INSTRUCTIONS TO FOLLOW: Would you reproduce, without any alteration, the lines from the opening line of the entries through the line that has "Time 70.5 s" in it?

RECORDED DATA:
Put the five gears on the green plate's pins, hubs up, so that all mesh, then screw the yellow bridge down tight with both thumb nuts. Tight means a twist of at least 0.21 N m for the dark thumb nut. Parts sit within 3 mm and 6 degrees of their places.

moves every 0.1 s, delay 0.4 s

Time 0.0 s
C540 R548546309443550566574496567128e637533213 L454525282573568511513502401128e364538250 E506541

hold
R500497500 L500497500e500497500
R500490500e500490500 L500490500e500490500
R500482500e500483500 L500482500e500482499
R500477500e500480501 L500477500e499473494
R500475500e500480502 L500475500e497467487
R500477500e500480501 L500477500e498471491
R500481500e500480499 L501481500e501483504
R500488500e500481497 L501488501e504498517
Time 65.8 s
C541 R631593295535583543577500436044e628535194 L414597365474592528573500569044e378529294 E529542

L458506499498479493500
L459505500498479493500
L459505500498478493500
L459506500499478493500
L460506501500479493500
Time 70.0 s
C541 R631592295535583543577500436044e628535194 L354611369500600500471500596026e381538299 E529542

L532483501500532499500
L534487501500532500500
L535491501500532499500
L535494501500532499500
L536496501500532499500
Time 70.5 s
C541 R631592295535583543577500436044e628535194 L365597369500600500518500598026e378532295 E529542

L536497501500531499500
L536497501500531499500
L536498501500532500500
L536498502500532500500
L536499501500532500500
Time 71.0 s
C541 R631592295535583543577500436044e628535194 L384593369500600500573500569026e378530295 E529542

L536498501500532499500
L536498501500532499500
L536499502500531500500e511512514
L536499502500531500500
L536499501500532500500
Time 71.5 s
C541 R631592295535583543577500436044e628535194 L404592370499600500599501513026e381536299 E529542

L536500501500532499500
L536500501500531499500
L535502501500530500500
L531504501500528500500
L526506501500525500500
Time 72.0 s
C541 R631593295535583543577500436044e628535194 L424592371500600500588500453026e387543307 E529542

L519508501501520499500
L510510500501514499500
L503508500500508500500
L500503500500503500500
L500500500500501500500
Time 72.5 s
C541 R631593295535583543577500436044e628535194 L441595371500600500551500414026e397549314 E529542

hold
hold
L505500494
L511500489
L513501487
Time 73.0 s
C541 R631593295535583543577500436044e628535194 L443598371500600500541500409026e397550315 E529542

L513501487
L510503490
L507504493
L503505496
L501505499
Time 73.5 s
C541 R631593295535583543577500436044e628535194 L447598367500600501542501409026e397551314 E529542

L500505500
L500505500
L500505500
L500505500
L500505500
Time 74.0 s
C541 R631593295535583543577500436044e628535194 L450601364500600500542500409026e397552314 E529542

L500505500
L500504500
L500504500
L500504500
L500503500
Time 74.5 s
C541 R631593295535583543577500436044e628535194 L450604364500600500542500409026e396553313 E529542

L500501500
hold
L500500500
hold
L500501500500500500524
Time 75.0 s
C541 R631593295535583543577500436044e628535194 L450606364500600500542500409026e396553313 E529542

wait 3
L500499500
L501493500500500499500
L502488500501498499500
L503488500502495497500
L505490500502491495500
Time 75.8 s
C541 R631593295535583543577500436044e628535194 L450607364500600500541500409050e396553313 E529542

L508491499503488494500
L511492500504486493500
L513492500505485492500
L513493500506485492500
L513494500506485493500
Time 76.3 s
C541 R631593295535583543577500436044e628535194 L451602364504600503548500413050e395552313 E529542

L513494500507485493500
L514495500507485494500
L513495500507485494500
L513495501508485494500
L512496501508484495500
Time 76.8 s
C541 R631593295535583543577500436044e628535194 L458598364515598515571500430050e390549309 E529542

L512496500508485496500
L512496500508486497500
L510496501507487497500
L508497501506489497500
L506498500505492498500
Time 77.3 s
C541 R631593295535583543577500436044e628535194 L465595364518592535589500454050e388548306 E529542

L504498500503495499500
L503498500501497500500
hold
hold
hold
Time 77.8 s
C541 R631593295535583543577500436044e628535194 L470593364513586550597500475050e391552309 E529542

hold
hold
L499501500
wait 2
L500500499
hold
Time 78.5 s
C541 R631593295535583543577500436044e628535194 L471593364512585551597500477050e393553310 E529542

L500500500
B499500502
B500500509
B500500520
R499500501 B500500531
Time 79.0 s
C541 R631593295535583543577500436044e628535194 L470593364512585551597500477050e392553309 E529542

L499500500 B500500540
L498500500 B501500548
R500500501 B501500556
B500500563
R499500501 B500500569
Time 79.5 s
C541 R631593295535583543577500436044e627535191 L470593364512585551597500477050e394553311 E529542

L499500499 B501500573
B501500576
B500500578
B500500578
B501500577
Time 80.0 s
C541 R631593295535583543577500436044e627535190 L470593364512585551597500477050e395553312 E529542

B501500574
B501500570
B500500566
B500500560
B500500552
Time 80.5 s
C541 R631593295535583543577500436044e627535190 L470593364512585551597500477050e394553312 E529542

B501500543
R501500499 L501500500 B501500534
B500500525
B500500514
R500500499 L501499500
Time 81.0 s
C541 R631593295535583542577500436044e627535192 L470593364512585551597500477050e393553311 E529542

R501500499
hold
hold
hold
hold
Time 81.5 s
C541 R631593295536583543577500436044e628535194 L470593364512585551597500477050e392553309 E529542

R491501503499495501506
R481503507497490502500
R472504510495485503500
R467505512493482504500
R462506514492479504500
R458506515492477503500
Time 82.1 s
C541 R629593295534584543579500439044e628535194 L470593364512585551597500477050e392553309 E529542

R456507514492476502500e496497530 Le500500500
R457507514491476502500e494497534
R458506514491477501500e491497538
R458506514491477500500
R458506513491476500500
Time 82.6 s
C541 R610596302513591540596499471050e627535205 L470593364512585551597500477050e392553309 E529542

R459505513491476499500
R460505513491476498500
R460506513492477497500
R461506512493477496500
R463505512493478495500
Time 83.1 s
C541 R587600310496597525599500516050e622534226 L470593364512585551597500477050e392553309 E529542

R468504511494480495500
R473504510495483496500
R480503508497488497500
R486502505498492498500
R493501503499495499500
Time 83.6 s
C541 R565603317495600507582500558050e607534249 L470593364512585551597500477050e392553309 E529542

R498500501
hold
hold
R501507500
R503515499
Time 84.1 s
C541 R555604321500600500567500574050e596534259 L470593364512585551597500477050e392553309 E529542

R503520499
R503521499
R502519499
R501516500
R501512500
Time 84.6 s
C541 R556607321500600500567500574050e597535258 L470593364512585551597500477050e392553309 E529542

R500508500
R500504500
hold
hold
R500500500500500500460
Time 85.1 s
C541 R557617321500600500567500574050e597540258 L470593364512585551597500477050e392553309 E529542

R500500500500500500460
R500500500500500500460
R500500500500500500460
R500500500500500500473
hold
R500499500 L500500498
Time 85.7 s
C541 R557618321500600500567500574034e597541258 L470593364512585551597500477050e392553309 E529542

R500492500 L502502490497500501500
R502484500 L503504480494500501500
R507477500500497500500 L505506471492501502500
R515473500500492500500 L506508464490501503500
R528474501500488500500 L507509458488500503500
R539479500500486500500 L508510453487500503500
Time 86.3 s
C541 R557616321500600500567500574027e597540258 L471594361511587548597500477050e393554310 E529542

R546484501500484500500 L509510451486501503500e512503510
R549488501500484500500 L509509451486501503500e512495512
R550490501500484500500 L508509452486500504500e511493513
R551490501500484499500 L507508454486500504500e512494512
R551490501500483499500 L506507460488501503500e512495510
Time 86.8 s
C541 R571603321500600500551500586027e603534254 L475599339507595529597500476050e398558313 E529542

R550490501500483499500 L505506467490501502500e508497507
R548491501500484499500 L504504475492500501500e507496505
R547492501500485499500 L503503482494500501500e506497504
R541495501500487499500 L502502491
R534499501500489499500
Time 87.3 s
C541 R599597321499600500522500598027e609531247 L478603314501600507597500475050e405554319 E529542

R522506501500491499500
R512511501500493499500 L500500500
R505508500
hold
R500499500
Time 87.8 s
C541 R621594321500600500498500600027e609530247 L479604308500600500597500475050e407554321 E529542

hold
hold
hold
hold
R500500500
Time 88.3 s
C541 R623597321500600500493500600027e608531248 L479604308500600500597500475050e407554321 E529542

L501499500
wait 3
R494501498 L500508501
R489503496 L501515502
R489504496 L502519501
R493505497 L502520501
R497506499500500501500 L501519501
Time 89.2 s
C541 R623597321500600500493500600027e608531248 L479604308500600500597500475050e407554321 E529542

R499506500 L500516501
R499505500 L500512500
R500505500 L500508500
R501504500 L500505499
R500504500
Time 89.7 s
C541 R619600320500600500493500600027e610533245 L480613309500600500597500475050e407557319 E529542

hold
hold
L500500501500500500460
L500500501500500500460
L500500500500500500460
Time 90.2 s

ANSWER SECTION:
Put the five gears on the green plate's pins, hubs up, so that all mesh, then screw the yellow bridge down tight with both thumb nuts. Tight means a twist of at least 0.21 N m for the dark thumb nut. Parts sit within 3 mm and 6 degrees of their places.

moves every 0.1 s, delay 0.4 s

Time 0.0 s
C540 R548546309443550566574496567128e637533213 L454525282573568511513502401128e364538250 E506541

hold
R500497500 L500497500e500497500
R500490500e500490500 L500490500e500490500
R500482500e500483500 L500482500e500482499
R500477500e500480501 L500477500e499473494
R500475500e500480502 L500475500e497467487
R500477500e500480501 L500477500e498471491
R500481500e500480499 L501481500e501483504
R500488500e500481497 L501488501e504498517
Time 65.8 s
C541 R631593295535583543577500436044e628535194 L414597365474592528573500569044e378529294 E529542

L458506499498479493500
L459505500498479493500
L459505500498478493500
L459506500499478493500
L460506501500479493500
Time 70.0 s
C541 R631592295535583543577500436044e628535194 L354611369500600500471500596026e381538299 E529542

L532483501500532499500
L534487501500532500500
L535491501500532499500
L535494501500532499500
L536496501500532499500
Time 70.5 s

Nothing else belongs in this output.